Ramp function

Graph of the ramp function

The ramp function is a unary real function, easily computable as the mean of the independent variable and its absolute value.

This function is applied in engineering (e.g., in the theory of DSP). The name ramp function is derived from the appearance of its graph.

Definitions

The ramp function ( R(x): \mathbb{R} \rightarrow \mathbb{R}) may be defined analytically in several ways.

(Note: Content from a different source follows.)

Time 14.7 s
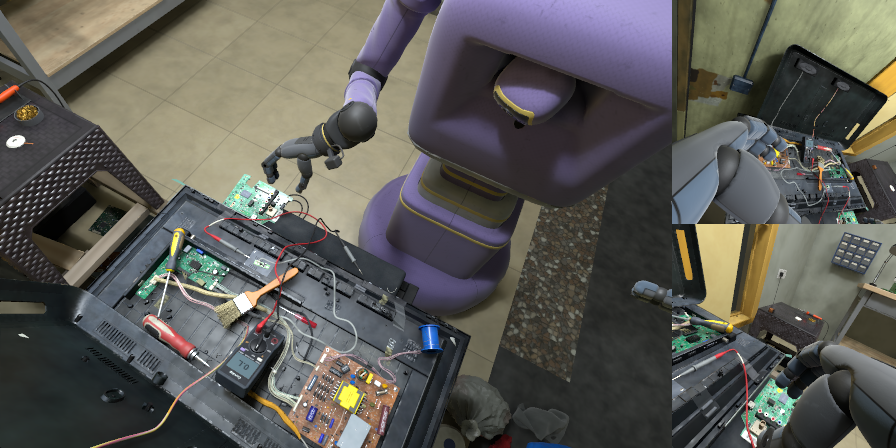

Possible definitions are:

R(x) := \begin{cases} x, & x \ge 0; \\ 0, & x<0 \end{cases}

or

R(x) := \operatorname{max}(x,0)
R(x) := \frac{x+|x|}{2}

this can be derived by noting the following definition of  \operatorname{max}(a,b) ,

 \operatorname{max}(a,b) = \frac{a+b+|a-b|}{2}

for which a = x and b = 0

R\left( x \right) := xH\left( x \right)
R\left( x \right) := H\left( x \right) * H\left( x \right)
R(x) := \int_{-\infty}^{x} H(\xi)\,\mathrm{d}\xi
R(x) := \langle x\rangle

Analytic properties

Non-negativity

In the whole domain the function is non-negative, so its absolute value is itself, i.e.

\forall x \in \mathbb{R}: R(x) \geqslant 0

and

\left| R \left( x \right) \right| = R\left( x \right)

Derivative

Its derivative is the Heaviside function:

R'(x) = H(x)\ \mathrm{if}\ x \ne 0


From this property definition [5]. goes.

Fourier transform

 \mathcal{F}\left\{ R(x) \right\}(f)  =  \int_{-\infty}^{\infty}R(x) e^{-2\pi ifx}dx  =  \frac{i\delta '(f)}{4\pi}-\frac{1}{4\pi^{2}f^{2}}

Where δ(x) is the Dirac delta (in this formula, its derivative appears).

Laplace transform

The single-sided Laplace transform of R(x) is given as follows,

 \mathcal{L}\left\{ R\left( x \right)\right\} (s) = \int_{0}^{\infty} e^{-sx}R(x)dx = \frac{1}{s^2}.

Algebraic properties

Iteration invariance

Every iterated function of the ramp mapping is itself, as

 R \left( R \left( x \right) \right) = R \left( x \right) .

We applied the non-negative property.